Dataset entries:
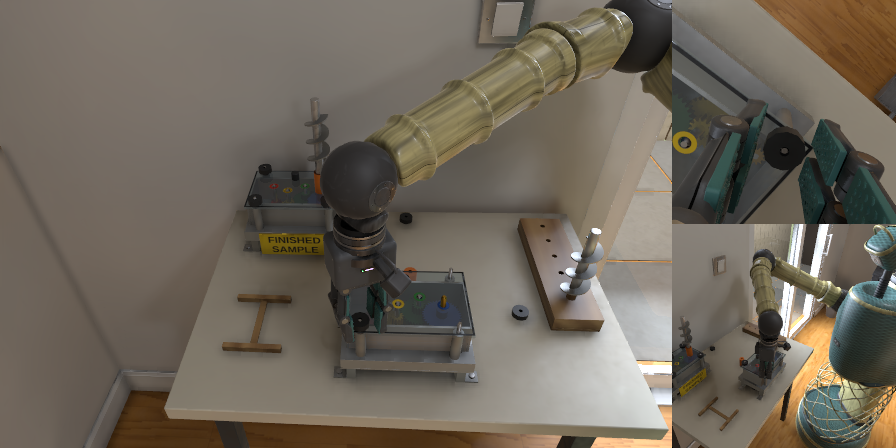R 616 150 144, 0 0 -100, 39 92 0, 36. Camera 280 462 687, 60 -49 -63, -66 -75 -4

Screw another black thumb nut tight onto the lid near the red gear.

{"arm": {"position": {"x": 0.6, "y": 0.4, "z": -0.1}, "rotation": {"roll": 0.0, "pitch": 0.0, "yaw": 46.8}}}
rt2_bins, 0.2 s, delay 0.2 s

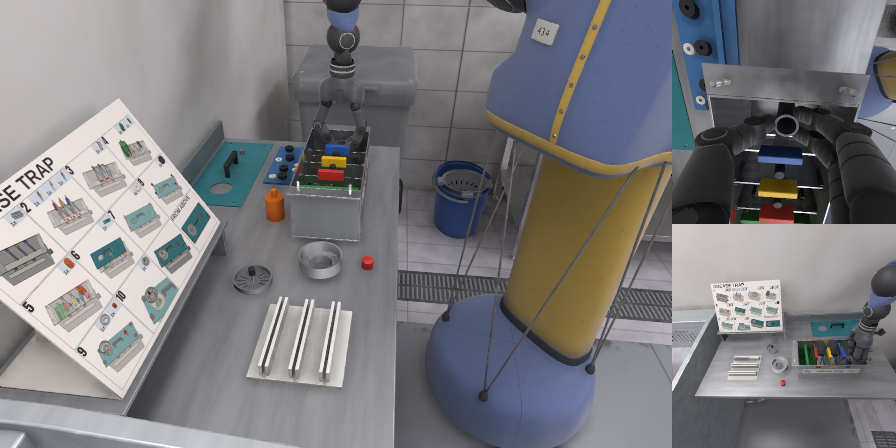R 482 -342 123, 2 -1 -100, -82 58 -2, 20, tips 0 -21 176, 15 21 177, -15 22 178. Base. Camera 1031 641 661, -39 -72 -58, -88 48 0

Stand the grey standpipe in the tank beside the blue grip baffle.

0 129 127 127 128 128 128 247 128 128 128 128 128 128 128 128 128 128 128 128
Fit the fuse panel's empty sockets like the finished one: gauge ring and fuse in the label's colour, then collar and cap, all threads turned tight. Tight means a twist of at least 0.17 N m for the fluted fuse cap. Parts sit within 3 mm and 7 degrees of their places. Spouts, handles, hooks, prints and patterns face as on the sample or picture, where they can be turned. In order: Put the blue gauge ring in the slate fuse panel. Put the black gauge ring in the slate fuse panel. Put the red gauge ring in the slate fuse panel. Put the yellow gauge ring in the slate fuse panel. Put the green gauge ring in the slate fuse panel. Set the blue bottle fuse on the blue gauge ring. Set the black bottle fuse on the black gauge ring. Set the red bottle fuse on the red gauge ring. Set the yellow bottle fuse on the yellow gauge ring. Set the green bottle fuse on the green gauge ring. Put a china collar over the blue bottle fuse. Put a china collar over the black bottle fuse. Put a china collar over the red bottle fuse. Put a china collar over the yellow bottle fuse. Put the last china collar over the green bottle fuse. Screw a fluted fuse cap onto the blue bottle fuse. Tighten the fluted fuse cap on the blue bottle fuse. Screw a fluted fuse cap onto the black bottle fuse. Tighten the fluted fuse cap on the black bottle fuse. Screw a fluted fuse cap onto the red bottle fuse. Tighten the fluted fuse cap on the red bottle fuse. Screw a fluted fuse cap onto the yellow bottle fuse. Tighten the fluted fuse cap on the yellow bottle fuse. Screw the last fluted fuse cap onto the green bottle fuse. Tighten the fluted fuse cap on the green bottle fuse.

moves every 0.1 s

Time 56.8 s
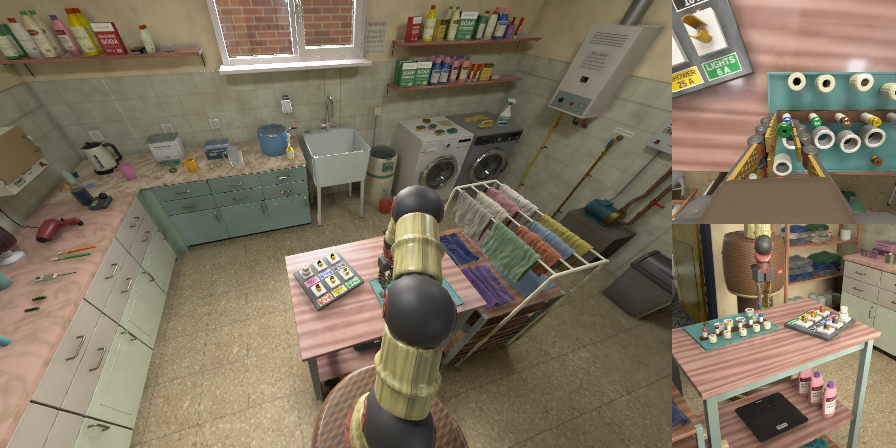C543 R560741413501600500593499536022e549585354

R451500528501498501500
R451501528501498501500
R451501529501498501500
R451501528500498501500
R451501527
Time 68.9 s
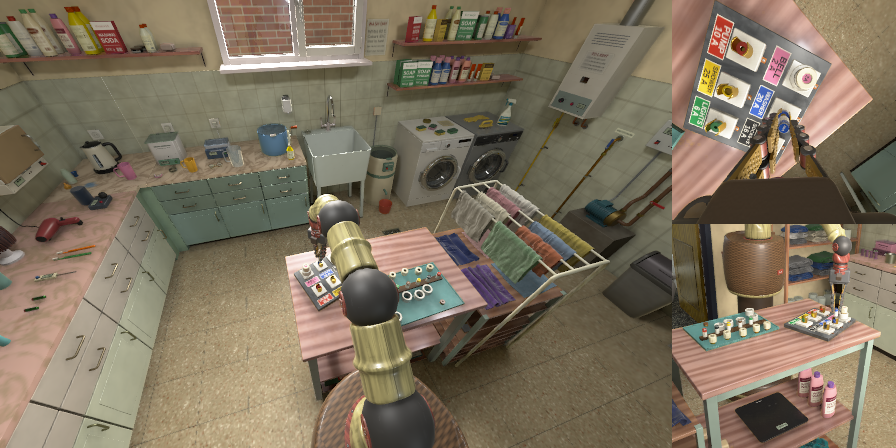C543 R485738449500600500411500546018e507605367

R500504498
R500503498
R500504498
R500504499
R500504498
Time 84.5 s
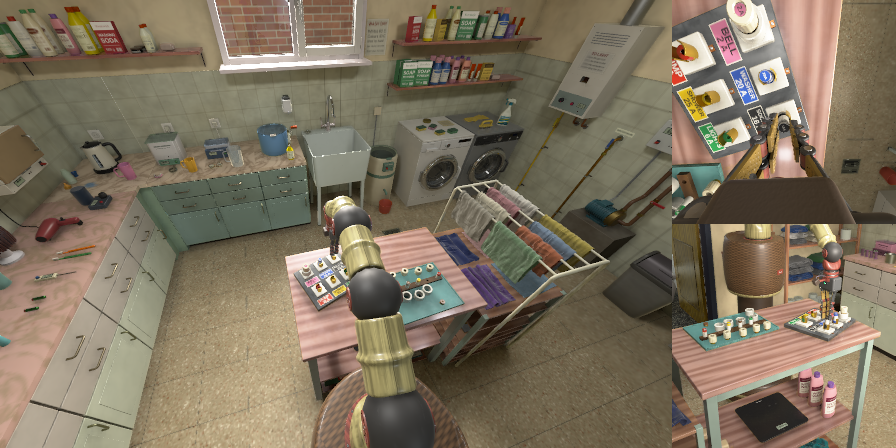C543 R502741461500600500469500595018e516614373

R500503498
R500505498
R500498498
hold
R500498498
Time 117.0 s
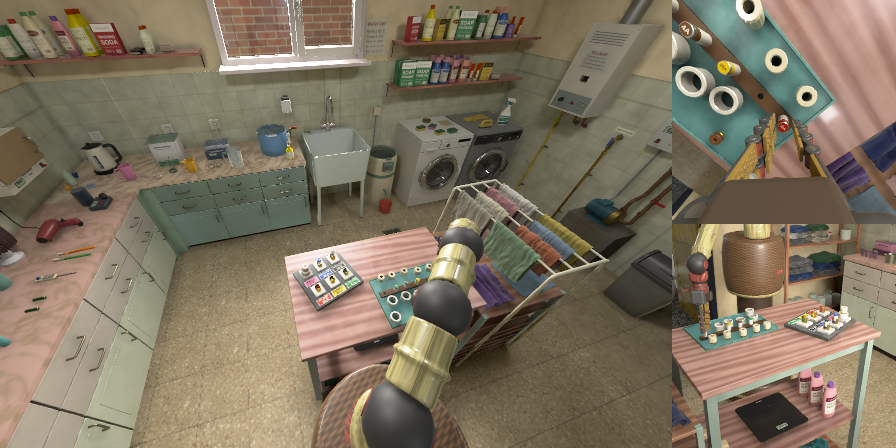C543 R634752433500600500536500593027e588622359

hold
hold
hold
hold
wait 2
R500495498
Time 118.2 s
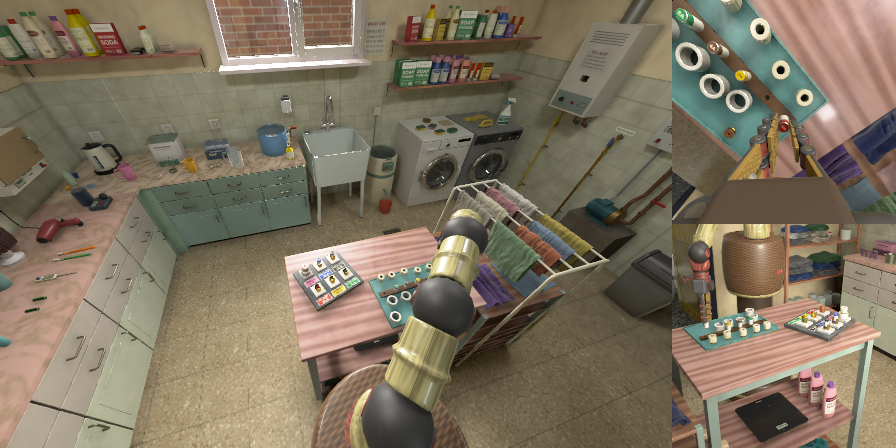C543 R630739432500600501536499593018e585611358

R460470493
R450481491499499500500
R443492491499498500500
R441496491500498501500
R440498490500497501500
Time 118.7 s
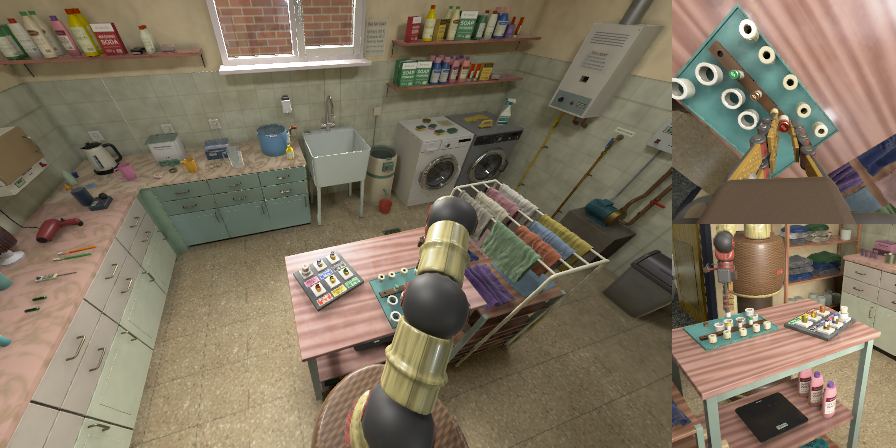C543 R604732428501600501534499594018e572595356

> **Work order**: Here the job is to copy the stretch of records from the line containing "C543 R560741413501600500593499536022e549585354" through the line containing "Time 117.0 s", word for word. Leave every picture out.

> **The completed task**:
C543 R560741413501600500593499536022e549585354

R451500528501498501500
R451501528501498501500
R451501529501498501500
R451501528500498501500
R451501527
Time 68.9 s
C543 R485738449500600500411500546018e507605367

R500504498
R500503498
R500504498
R500504499
R500504498
Time 84.5 s
C543 R502741461500600500469500595018e516614373

R500503498
R500505498
R500498498
hold
R500498498
Time 117.0 s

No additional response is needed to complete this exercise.